3 thoughts on “Bright Perspectives from Africa

  1. SUSTAINABLE FINANCE IN KENYA
    Financial institutions (FIs) in Kenya are well positioned to ensure economic, social and environmental sustainability of the developments that they finance. In essence, the activities of the banks should benefit the staff, shareholders, customers, economy and ensure preservation of the natural environment. Projects may get stuck over Environmental and Social (E & S) issues such as closure due to pollution or fines and penalties from non-compliance. Customers may also boycott products if the producer is perceived to be having poor health and safety working conditions or whose activities are polluting/degrading the environment.
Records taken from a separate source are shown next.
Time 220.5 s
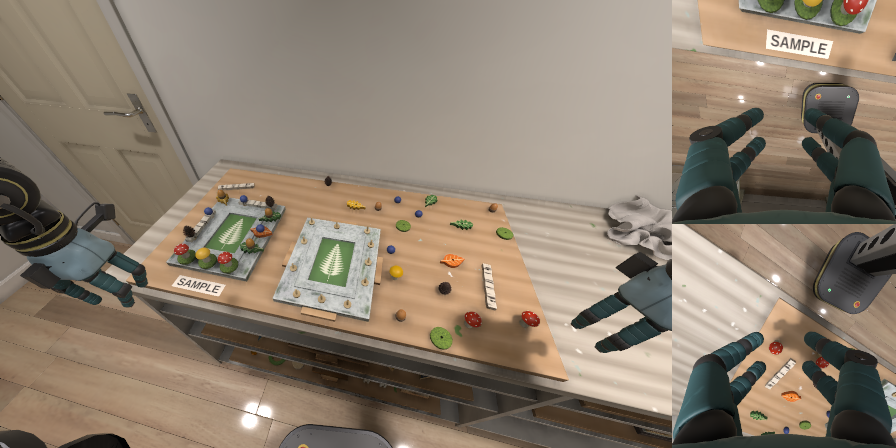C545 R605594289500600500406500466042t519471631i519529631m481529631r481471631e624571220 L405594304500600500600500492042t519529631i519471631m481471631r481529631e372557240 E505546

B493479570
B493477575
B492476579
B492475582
These among other E &S issues, affect the cash flow of a business and ability of clients to service loans. In addition to credit risk, FIs may suffer also suffer reputational and liability risks.
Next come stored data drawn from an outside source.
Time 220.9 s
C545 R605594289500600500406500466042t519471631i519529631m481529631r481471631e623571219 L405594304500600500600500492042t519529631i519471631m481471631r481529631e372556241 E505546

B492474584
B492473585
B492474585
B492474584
    As a way of helping the FIs go green, The Banking Industry in Kenya adopted the Sustainable Finance Initiative (SFI) on Dec 2015. These principles seek to ensure economic, social and environmental sustainability of Bank operations.The Kenya Bankers Association (KBA) and the International Finance Corporation (IFC) have also completed the capacity building process for the Consultants whose role will be to assist the Banks adopt the Sustainable Finance Principles.
    FIs need to categorise proposed projects in terms of Environment and Social risks and conduct Environmental and Social Due diligence for medium and high risk projects before a decision to fund them is reached. This process will help to identify the risks and improve on the project before funds are disbursed. The FI may also decide not to fund the project if the E & S issues are too many.
    It is of paramount importance that the banks staff especially the credit risk and business development managers are well equipped to identify the E & S issues of new and ongoing businesses. This is also an opportunity for banks to develop environmentally sound products and services which can also attract funding from International Finance Institutions (IFIs) that support environmentally sound initiatives.